Ah, that annual trip to the mall to visit Santa – hoping the little one won’t scream on the big elf’s lap, or worst yet, refuse to go near him. I trundled seven-year-old Jonas and four-year-old Henry into line at the mall Santa. As little Henry was transfixed by the animated toys and reindeer, Jonas turned to me in all his wee bluster.
“I know how this Santa thing works, you know,” he told me.
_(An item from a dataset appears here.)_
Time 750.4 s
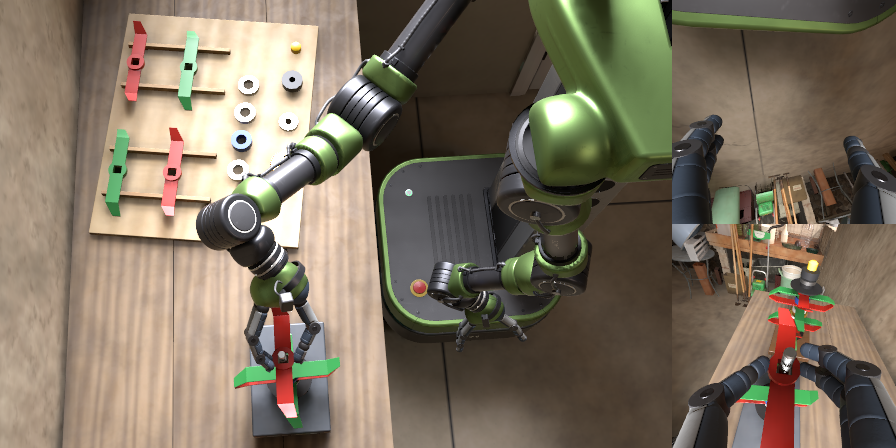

“Shhh, please don’t ruin it for your brother,” I said.
“I won’t,” he assured me.
It was finally our turn and both boys climbed eagerly up on the old man’s lap. Henry regaled the patient employee with his list. Jonas chimed in that he wanted that, too. I stood within earshot, making a mental note of items mentioned. We said our “Merry Christmases” and “Thank yous” and paid far too much for a blurry photo in a paper frame.
As we headed off towards the miniature train for a ride – part of our tradition, Henry grabbed my hand.
“Stop!” he yelled. “I forgot to tell him something.”
He ran back to the guy in the big red suit, who was between sittings taking a swig of what I hoped was water. He was kind enough to bend an ear towards Henry, who earnestly filled him in on the forgotten item.
I was still too far away to hear as Henry rushed back to me and took my hand, ready for his train ride. No mention of the desired gift.
Yeah, I thought, you know how this Santa thing works.